Surprisingly, we detected about ten times more DMPs in W1 compared to W4 or W12/16. Since methylation levels did not differ between the developmental stages, the increased number of DMPs in W1 did not seem to be simply due to higher overall methylation activity. Instead, the microbiota may differentially modulate de novo methylation and demethylation in the neonate mice. First, we detected generally higher levels of Dnmt3a during W1 compared to W4 or W12/16 and increased expression in CONV-R compared to GF mice. As DNMT3 mediates de novo methylation and parental imprinting [75], this temporal and microbiota-dependent expression pattern of Dnmt3a may therefore relate to the increased number of hypermethylated DMPs in the newborn mice. Conversely, Tet3 expression was induced by the microbiota in W1 and since TET3 possesses hydroxymethylation activity [76, 77] and therefore mediates demethylation [69], the time- and microbiota-dependent expression pattern of Tet3 may thus contribute to the increasing number of hypomethylated DMPs with increasing age. However, we can also not rule out a maternal imprinting effect, which may be dependent on the presence of microbiota in the mother before birth. Since the two groups of mice (CONV-R and GF) in the discovery cohort represent two separate colonies originating from different multiple mothers, we cannot exclude differential transgenerational inheritance of selected methylation marks (from the mother to the pups). In addition, as GF and CONV-R mice have been maintained separately for several generations, genetic drift occurring in the two mouse colonies could theoretically contribute to the observed signatures, as genetic variants may have affected methylation sites. However, we validated a selection of identified differentially methylated and differentially expressed genes in an independent cohort of mice from another colony from a different gnotobiotic animal facility (Max-Planck Institute, Plön) using qPCR and targeted amplicon sequencing of the DMP loci. The validation of several candidate genes in an independent cohort—although of a smaller scale—corroborates the existence of microbiota-induced “functional” methylation sites, which may impact on long-term gene expression signatures in IECs.
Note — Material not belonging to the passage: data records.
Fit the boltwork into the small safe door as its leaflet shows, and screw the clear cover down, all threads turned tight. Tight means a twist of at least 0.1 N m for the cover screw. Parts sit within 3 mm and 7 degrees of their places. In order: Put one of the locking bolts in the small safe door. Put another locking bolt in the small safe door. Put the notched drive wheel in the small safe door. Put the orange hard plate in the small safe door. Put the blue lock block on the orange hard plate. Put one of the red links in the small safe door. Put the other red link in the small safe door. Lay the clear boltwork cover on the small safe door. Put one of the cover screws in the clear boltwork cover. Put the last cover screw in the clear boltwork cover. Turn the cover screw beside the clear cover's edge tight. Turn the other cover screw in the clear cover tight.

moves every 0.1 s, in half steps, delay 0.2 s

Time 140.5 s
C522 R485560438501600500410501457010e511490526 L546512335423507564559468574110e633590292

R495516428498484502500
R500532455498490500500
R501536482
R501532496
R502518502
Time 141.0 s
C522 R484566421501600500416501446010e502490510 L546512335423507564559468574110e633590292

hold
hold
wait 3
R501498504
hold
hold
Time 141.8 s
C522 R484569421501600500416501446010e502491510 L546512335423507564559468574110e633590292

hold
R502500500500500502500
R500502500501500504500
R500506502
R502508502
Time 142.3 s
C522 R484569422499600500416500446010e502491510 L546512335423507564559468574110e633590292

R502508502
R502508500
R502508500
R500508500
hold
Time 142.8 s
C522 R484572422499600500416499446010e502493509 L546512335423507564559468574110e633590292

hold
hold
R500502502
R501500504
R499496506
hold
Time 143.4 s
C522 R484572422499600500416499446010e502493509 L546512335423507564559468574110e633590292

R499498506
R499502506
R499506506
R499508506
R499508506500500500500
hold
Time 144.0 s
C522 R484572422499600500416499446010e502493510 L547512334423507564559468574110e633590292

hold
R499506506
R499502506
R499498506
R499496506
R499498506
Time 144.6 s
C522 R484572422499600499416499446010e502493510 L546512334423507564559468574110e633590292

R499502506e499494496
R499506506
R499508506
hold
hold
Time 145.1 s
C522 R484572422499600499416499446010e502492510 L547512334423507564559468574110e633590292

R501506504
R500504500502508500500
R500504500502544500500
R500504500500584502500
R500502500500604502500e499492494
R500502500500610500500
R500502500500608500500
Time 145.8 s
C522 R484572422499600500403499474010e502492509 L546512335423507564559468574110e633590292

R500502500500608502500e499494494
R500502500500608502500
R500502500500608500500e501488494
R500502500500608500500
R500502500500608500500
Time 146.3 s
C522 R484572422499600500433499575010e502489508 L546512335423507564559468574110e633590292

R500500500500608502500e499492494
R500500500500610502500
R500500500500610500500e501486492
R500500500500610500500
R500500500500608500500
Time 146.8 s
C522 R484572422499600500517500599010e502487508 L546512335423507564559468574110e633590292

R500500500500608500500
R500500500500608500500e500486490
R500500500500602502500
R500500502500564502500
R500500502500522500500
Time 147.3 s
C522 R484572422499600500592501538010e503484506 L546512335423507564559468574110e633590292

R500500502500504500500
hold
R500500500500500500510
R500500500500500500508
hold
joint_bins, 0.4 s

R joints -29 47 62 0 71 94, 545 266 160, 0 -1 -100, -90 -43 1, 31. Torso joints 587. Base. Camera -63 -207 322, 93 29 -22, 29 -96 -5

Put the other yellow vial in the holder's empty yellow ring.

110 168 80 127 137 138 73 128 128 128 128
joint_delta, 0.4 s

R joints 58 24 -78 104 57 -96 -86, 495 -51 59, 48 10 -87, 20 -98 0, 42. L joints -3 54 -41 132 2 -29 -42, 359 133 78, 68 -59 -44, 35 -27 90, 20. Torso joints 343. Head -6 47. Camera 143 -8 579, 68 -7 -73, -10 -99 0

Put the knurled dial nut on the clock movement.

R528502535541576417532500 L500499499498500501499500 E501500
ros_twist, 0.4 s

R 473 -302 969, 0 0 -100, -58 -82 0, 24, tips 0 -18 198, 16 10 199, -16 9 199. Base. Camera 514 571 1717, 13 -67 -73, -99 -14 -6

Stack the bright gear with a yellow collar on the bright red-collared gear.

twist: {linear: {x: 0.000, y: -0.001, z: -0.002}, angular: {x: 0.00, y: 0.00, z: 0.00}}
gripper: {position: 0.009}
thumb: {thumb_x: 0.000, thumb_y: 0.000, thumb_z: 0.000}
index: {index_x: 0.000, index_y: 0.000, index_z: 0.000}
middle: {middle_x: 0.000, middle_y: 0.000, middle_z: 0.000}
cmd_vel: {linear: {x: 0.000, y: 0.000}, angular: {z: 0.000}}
Future studies are needed to functionally validate the involvement of methylation-modifying enzymes during early postnatal development and in relation to the microbiota. For example, tracking the changes in intestinal microbiota composition along with epithelial DNA methylation and transcriptome signatures of DNMT- or TET-deficient mice during postnatal development would be a promising approach. Together our data suggest that the microbiota seems to engage components of the DNA methylation machinery, which may at least partially translate into the observed epigenetic and transcriptional differences through postnatal development.

Conclusions

Postnatal development affects DNA methylation signatures and expression in intestinal epithelial cells, indicating that epigenetic processes contribute to developmental transitions largely driven by endogenous programs independent of microbial cues. However, our data also clearly show that the gut microbiota influences specific modules of the epithelial transcriptional network during postnatal development and targets only a subset of microbially responsive genes mainly functioning in IEC proliferation and immune responses through their DNA methylation status.